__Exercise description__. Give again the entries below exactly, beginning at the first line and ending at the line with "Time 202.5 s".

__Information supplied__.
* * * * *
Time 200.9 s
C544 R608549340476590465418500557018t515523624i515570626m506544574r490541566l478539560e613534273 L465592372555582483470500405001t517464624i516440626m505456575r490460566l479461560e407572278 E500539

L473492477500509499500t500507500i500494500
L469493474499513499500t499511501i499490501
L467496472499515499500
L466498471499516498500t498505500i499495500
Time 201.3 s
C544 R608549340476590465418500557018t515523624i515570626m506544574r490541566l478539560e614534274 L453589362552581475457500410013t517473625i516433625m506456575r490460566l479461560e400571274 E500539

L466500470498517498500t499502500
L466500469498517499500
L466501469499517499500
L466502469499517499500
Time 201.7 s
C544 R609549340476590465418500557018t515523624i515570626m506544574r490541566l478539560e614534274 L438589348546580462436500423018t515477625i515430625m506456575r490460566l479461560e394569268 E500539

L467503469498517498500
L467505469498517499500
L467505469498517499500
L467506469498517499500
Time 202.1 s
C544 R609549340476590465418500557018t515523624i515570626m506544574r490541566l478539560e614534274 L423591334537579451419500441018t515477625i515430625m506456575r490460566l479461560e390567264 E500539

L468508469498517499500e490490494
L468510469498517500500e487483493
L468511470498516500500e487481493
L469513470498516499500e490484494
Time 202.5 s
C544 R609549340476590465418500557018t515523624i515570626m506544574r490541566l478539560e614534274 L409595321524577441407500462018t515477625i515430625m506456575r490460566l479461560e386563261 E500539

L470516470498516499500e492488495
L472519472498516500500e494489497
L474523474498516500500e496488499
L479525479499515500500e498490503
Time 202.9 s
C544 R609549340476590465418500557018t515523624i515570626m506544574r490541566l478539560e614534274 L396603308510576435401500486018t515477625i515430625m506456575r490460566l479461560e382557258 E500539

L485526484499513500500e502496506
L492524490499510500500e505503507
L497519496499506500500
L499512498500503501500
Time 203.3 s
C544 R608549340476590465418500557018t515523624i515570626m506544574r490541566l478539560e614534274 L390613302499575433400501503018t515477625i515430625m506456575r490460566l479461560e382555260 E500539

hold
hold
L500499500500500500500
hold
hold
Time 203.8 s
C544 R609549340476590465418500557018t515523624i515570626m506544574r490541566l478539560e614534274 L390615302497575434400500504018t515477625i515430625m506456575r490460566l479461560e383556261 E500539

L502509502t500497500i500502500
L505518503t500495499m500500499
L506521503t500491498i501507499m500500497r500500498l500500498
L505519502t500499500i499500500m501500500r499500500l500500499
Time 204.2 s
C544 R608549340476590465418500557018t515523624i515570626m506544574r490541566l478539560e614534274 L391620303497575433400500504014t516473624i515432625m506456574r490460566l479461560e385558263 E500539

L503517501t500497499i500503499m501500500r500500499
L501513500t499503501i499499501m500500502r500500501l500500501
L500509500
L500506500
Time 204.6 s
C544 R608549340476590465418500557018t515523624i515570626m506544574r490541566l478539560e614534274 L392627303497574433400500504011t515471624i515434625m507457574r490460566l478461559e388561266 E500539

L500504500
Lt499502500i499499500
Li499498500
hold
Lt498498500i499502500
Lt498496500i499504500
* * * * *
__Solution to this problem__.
Time 200.9 s
C544 R608549340476590465418500557018t515523624i515570626m506544574r490541566l478539560e613534273 L465592372555582483470500405001t517464624i516440626m505456575r490460566l479461560e407572278 E500539

L473492477500509499500t500507500i500494500
L469493474499513499500t499511501i499490501
L467496472499515499500
L466498471499516498500t498505500i499495500
Time 201.3 s
C544 R608549340476590465418500557018t515523624i515570626m506544574r490541566l478539560e614534274 L453589362552581475457500410013t517473625i516433625m506456575r490460566l479461560e400571274 E500539

L466500470498517498500t499502500
L466500469498517499500
L466501469499517499500
L466502469499517499500
Time 201.7 s
C544 R609549340476590465418500557018t515523624i515570626m506544574r490541566l478539560e614534274 L438589348546580462436500423018t515477625i515430625m506456575r490460566l479461560e394569268 E500539

L467503469498517498500
L467505469498517499500
L467505469498517499500
L467506469498517499500
Time 202.1 s
C544 R609549340476590465418500557018t515523624i515570626m506544574r490541566l478539560e614534274 L423591334537579451419500441018t515477625i515430625m506456575r490460566l479461560e390567264 E500539

L468508469498517499500e490490494
L468510469498517500500e487483493
L468511470498516500500e487481493
L469513470498516499500e490484494
Time 202.5 s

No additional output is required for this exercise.